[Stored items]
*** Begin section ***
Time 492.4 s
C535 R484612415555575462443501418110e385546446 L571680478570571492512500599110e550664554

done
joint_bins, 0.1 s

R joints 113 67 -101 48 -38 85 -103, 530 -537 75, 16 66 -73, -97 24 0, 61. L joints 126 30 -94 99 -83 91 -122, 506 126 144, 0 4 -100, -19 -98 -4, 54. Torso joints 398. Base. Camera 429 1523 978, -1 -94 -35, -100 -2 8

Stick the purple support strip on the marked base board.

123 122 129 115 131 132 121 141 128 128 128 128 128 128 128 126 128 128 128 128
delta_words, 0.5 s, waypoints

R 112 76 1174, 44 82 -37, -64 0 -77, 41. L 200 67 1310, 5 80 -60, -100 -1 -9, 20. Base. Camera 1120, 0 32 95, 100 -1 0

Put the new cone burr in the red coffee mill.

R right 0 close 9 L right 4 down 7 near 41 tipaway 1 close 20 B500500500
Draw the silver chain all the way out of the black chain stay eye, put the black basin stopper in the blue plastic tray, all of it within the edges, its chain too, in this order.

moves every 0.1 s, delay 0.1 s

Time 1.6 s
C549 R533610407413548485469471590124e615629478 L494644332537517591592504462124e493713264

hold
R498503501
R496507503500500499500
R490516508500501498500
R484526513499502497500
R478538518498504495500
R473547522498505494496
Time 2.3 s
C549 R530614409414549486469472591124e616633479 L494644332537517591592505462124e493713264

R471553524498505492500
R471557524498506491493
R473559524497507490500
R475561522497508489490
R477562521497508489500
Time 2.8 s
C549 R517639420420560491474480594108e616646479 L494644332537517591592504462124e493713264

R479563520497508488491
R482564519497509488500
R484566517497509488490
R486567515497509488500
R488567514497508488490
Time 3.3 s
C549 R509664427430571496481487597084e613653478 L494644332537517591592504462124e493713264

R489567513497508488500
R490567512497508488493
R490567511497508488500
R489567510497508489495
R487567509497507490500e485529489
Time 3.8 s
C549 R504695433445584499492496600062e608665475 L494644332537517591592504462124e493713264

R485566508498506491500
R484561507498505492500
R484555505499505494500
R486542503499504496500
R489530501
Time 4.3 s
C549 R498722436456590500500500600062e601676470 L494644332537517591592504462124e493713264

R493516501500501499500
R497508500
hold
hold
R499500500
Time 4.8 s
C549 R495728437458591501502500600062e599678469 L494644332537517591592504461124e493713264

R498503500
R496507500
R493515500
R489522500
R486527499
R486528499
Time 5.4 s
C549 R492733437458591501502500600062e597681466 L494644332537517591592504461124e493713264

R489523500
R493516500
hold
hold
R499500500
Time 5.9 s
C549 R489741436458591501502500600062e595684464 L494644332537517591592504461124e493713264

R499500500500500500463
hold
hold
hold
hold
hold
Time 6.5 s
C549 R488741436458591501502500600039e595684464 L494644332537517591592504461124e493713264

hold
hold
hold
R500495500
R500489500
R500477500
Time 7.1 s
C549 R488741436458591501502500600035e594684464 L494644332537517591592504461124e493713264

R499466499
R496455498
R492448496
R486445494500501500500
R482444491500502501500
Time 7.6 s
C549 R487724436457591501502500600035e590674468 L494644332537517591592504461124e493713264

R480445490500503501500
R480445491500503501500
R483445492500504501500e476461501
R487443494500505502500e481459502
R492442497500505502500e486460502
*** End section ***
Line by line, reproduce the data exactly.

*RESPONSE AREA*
Time 492.4 s
C535 R484612415555575462443501418110e385546446 L571680478570571492512500599110e550664554

done
joint_bins, 0.1 s

R joints 113 67 -101 48 -38 85 -103, 530 -537 75, 16 66 -73, -97 24 0, 61. L joints 126 30 -94 99 -83 91 -122, 506 126 144, 0 4 -100, -19 -98 -4, 54. Torso joints 398. Base. Camera 429 1523 978, -1 -94 -35, -100 -2 8

Stick the purple support strip on the marked base board.

123 122 129 115 131 132 121 141 128 128 128 128 128 128 128 126 128 128 128 128
delta_words, 0.5 s, waypoints

R 112 76 1174, 44 82 -37, -64 0 -77, 41. L 200 67 1310, 5 80 -60, -100 -1 -9, 20. Base. Camera 1120, 0 32 95, 100 -1 0

Put the new cone burr in the red coffee mill.

R right 0 close 9 L right 4 down 7 near 41 tipaway 1 close 20 B500500500
Draw the silver chain all the way out of the black chain stay eye, put the black basin stopper in the blue plastic tray, all of it within the edges, its chain too, in this order.

moves every 0.1 s, delay 0.1 s

Time 1.6 s
C549 R533610407413548485469471590124e615629478 L494644332537517591592504462124e493713264

hold
R498503501
R496507503500500499500
R490516508500501498500
R484526513499502497500
R478538518498504495500
R473547522498505494496
Time 2.3 s
C549 R530614409414549486469472591124e616633479 L494644332537517591592505462124e493713264

R471553524498505492500
R471557524498506491493
R473559524497507490500
R475561522497508489490
R477562521497508489500
Time 2.8 s
C549 R517639420420560491474480594108e616646479 L494644332537517591592504462124e493713264

R479563520497508488491
R482564519497509488500
R484566517497509488490
R486567515497509488500
R488567514497508488490
Time 3.3 s
C549 R509664427430571496481487597084e613653478 L494644332537517591592504462124e493713264

R489567513497508488500
R490567512497508488493
R490567511497508488500
R489567510497508489495
R487567509497507490500e485529489
Time 3.8 s
C549 R504695433445584499492496600062e608665475 L494644332537517591592504462124e493713264

R485566508498506491500
R484561507498505492500
R484555505499505494500
R486542503499504496500
R489530501
Time 4.3 s
C549 R498722436456590500500500600062e601676470 L494644332537517591592504462124e493713264

R493516501500501499500
R497508500
hold
hold
R499500500
Time 4.8 s
C549 R495728437458591501502500600062e599678469 L494644332537517591592504461124e493713264

R498503500
R496507500
R493515500
R489522500
R486527499
R486528499
Time 5.4 s
C549 R492733437458591501502500600062e597681466 L494644332537517591592504461124e493713264

R489523500
R493516500
hold
hold
R499500500
Time 5.9 s
C549 R489741436458591501502500600062e595684464 L494644332537517591592504461124e493713264

R499500500500500500463
hold
hold
hold
hold
hold
Time 6.5 s
C549 R488741436458591501502500600039e595684464 L494644332537517591592504461124e493713264

hold
hold
hold
R500495500
R500489500
R500477500
Time 7.1 s
C549 R488741436458591501502500600035e594684464 L494644332537517591592504461124e493713264

R499466499
R496455498
R492448496
R486445494500501500500
R482444491500502501500
Time 7.6 s
C549 R487724436457591501502500600035e590674468 L494644332537517591592504461124e493713264

R480445490500503501500
R480445491500503501500
R483445492500504501500e476461501
R487443494500505502500e481459502
R492442497500505502500e486460502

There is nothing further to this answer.